Student Loans-Interest Rates: Now and Soon

March 22, 2009 by  
Filed under Student Loans

Not too long ago, Stafford student loans and other student loan programs have changed their interest rates from fixed rates to variable rates. But in July 1, 2006, they went back to their fixed rates yet again.

However, this can change yet again. The government can always undo what it has already done. Besides, lenders have quite some flexibility, so even official rates can subtly change in various ways. For instance, a lot of lenders charge an origination fee of 3% from the government, while the default insurance rate is 1%. Others may be willing to take in the cost to get to our business. As a rule, though, any fee of 3% is equal to a 1% interest rate.

Although most interest changes are modest (for example, PLUS student loans have increased from 6.1% to 8.5%), even a simple and low amount of $16,000 that is borrowed will add around $400 in interest charges in only one year with a 2.4% rate difference.

If you would like to see precise amounts per month, you can go through sample scenarios with using a student loan calculator, one of which you can find at: http://www.bankrate.com/brm/mortgage-calculator.asp

There are never any guarantees. Rates can keep changing because they are quite like variable rate home loans. Predicting interest rates of the near future or the distant future is a challenging task, even for the experts of finance. If it were not so, the bond market would be pretty boring. The most any student or parent can do is see what the experts have to say.

An easy way to keep up with the predictions of experts is by taking a look at different interest-bearing financial instruments, like long-term corporate bonds or T-bills.

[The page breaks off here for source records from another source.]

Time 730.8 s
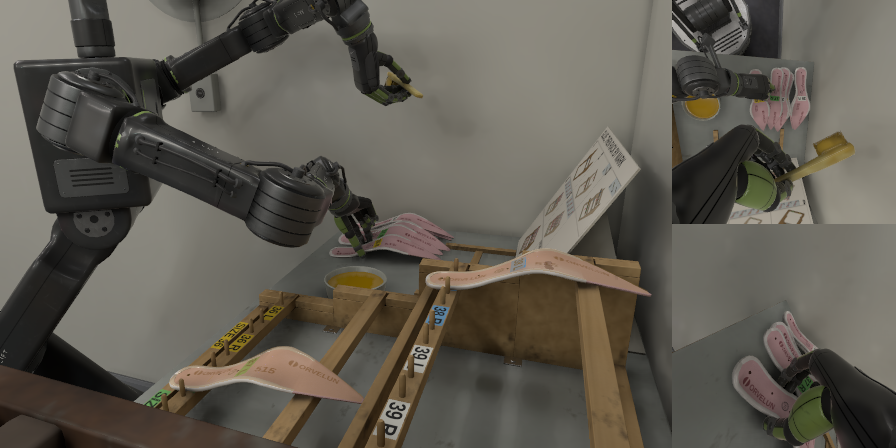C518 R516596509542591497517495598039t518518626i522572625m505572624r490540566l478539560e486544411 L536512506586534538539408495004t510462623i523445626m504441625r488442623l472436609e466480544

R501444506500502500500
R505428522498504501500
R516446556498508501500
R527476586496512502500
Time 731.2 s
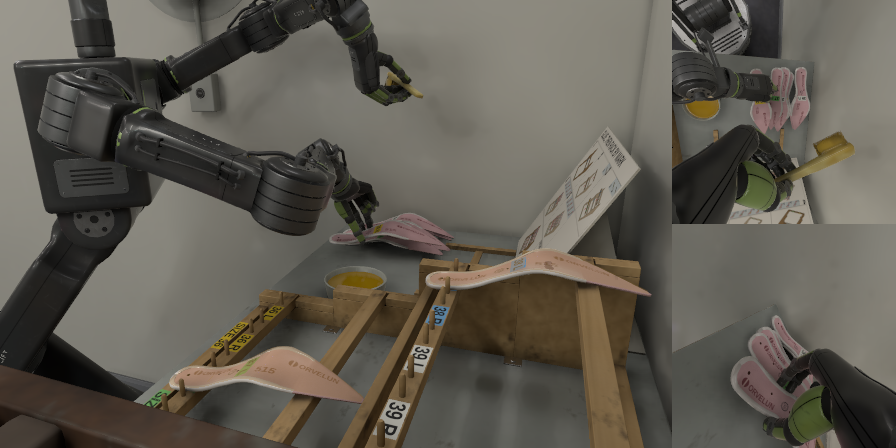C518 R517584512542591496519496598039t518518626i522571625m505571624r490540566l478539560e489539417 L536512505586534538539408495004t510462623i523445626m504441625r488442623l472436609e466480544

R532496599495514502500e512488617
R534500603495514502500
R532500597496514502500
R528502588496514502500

By taking a good look at these numbers, possible borrowers can easily guess which way the interest rates are going. This information can be obtained from practically any finance website; try Yahoo Finance.

The Treasury bill, for example, shows us two things: what debt the government is offering to sell debt over the next few decades, and what those who want to buy those debts are ready to pay. Since the rate fluctuates, student loan rates may also fluctuate.

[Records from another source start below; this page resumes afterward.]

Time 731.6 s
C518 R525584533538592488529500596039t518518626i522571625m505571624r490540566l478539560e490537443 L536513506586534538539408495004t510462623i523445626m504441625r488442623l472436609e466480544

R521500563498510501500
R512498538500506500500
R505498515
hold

The same holds true for particular corporate bonds, like Ford Motor Co. They have been suffering financially for a couple of years now and this can be seen through their bond rates and ratings. Back in the day, they had quality ratings, but now they are near the junk bond level.

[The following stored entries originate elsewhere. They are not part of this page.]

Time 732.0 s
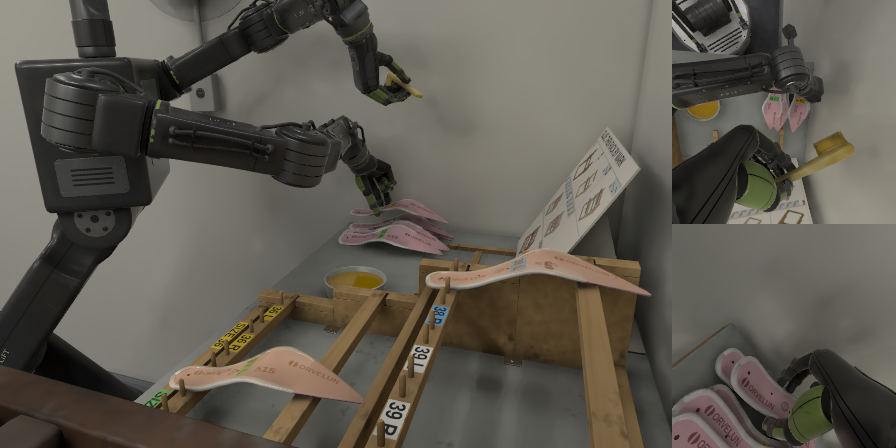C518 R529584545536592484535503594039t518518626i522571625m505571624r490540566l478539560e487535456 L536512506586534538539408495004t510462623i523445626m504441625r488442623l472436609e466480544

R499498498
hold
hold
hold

As these rates rise, it just gets harder for borrowers to repay student loans. Not only do students and parents need to shell out more money, but it also gets harder to qualify for student loans because of this. Stafford student loans and other student loan programs are based on needs, so this may not be a factor there, but the interest rates of one student program usually influences other student loan programs that are based on credit history.

The best strategy for now would be to get a private student loan with fixed rates. The ideal student loans cost only 1%, which is a great deal; however, borrowers will have to have good credit history in order to avail of it.

There is no perfect solution to pay for education nowadays; but, like with other costs, looking around for available options is a good way to start.